Tuesday, October 21, 2014

Blood and Oil on the Tarmac

TWO WHO DIED  Christophe de Margerie (October 20, 2014) and (below right) Enrico Mattei (October 27, 1962)

A top European oil boss who rejected calls to restore Cold War barriers against trade with Russia has been killed in a crash at Moscow's Vnukovo airport, after attending a Russian government-hosted investors' conference in Gorki, and within hours of meeting Russian prime minister Dmitry Medvedev on Monday.

Christophe de Margerie's corporate jet was taxying to take off late on Monday night when it collided with the airport's snow plough and then burst into flames. Fire engines extinguished the blaze but all four people on board the plane were killed. 

Early reports said Russian investigators accused the snow plough driver of having been drunk. But the driver denied this, saying he did not drink, because he had a heart condition.  Airport authorities are investigating further, and the 'plane's black box has not yet been examined.
Christophe de Margerie, 63,  had been chief executive of the French Total oil company, third largest in Europe, since 2007.  A statement from the office of French President Francois Hollande said: "Christophe de Margerie dedicated his life to French industry and to building up the Total group. He made it into one of the very top global companies. It said President Hollande valued de Margerie's independence of character and devotion to  France.

Russian President Vladimir Putin sent his condolences. Tass quoted a Kremlin spokesman as saying: "The President highly appreciated de Margerie's business skills, his continued commitment to the development of not only bilateral Russian-French relations, but also on multi-faceted levels.".

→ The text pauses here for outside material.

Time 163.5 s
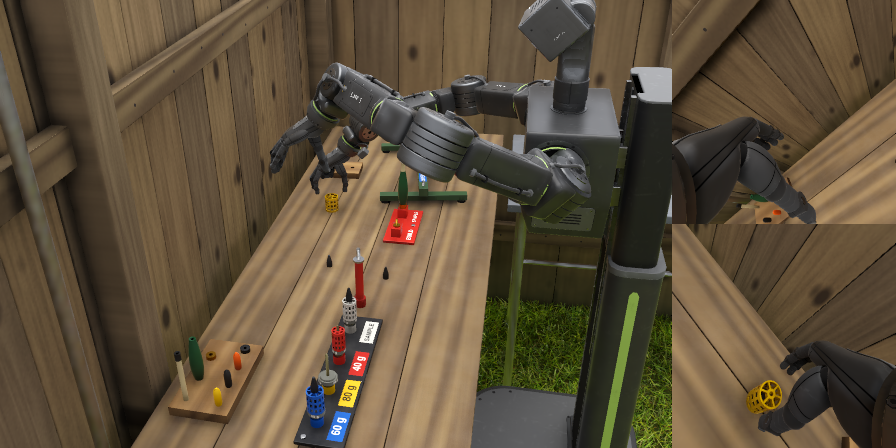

Among the first unofficial commentators on de Margerie's crash death was RT (Russia Today)'s highly unconventional business correspondent Max Keiser, who noted that the French oil chief had been one of the people who talked about "peak oil", meaning companies needed to harness all sources.  Keiser continued:
The last we heard from him, however, was from this July 5, 2014 Bloomberg story we covered:

“Nothing prevents anyone from paying for oil in euros,” de Margerie told journalists at the Cercle des Economistes conference in Aix-en-Provence, France. “The price of a barrel of oil is quoted in dollars. A refinery can take that price and using the euro-dollar exchange rate on any given day, agree to make the payment in euros.” The remarks from the head of France’s largest oil company are the latest in a debate sparked by an $8.97 billion fine slapped by the U.S. on French bank BNP Paribas SA (BNP) for transactions carried out in dollars in countries facing American sanctions. Read more at http://www.maxkeiser.com/2014/10/christophe-de-margerie-ceo-of-total-has-reportedly-died-in-small-plane-crash-in-russia/#WP4zstQqPavzBDQU.99

I’m sure it had nothing to do with his death, of course [insert nervous laugh], but here’s the second comment on that Bloomberg article:

Also someone take a life insurance policy on that guy I have a feeling Langley mercenaries will make someone rich
Read more at http://www.maxkeiser.com/2014/10/christophe-de-margerie-ceo-of-total-has-reportedly-died-in-small-plane-crash-in-russia/#8pL6IHYrTIrWxVmf.99

Langley, Virginia is the headquarters of the Central Intelligence Agency(CIA). In the United States, Forbes Business magazine did not rush into any speculation but had this to say:

Chatty and blunt, De Margerie didn’t hide his conviction that Peak Oil was a fast approaching reality, insisting at the time that the world’s producers would be hard pressed to ever grow past 95 milli on barrels per day. He may have revised that number upwards a bit in recent years, considering the booming development of tight oil in the United States, but his dogma remained the same as then: “There will be a lack of sufficient energy available,” he said. Because of this belief, De Margerie was tireless in grabbing new oil and gas opportunities for Total — while they were still available. De Margerie ventured out from Total’s headquarters in La Défense, the west Paris business district, to woo a who’s who of presidents, prime ministers, strongmen and dictators in places like Iraq, Iran, Uganda, Equatorial Guinea, Yemen, Angola and Burma. But none of De Margerie’s relationships have been more important than with Russian Prime Minister Vladimir Putin.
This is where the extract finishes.